Chiedeva volersi accogliere il ricorso con vittoria di spese.
Si costituiva l'Ufficio che confermava la bontà del proprio operato e chiedeva il rigetto del ricorso con vittoria di spese.
La Corte di Primo Grado di Bergamo rigettava il ricorso avendo ritenuto che “ la cartella impugnata è stata incontestabilmente emessa in conseguenza del mancato adempimento spontaneo della obbligazione tributaria nascente dall'Atto di recupero di un credito fiscale inesistente relativo all'anno 2017, Atto notificato in data 27/09/2021 e oggetto di autonoma impugnazione, conclusasi nel primo grado di giudizio con la conferma dell'operato dell'Agenzia e, pertanto, con il rigetto del ricorso”. E che a seguito del detto giudizio veniva emessa la cartella qui in esame che, se pur in maniera sintetica ha indicato l'oggetto della stessa.
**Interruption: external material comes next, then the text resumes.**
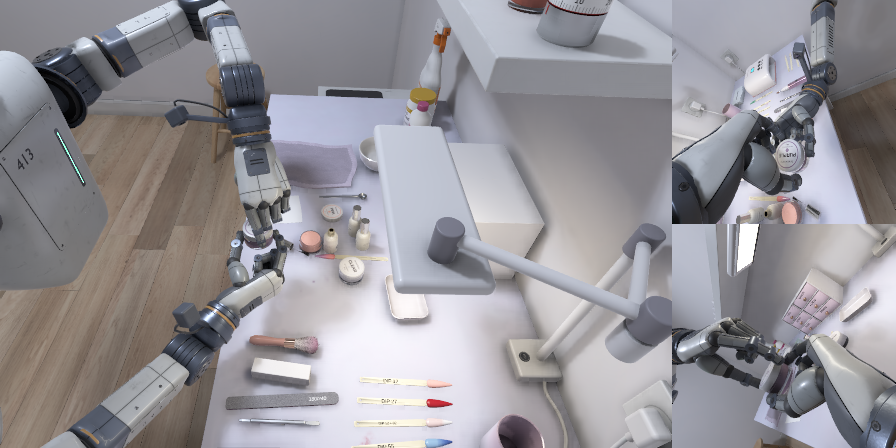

Riteneva perciò non accoglibile l'eccezione di mancanza di motivazione. Riteneva altresì non accoglibile anche la contestata mancanza di contradittorio poiché “ la Cartella di pagamento rappresenta un titolo esecutivo che riguarda esclusivamente la fase di esecuzione esattoriale di un credito precedente formatosi in conseguenza di altri atti recettizi, regolarmente notificati, che hanno dato origine alla pretesa erariale, motivo per cui l'Ente di Riscossione non aveva alcun obbligo di dare vita a un contradditorio preliminare con la società ricorrente”. Condannava la società alle spese liquidate in euro 500,00.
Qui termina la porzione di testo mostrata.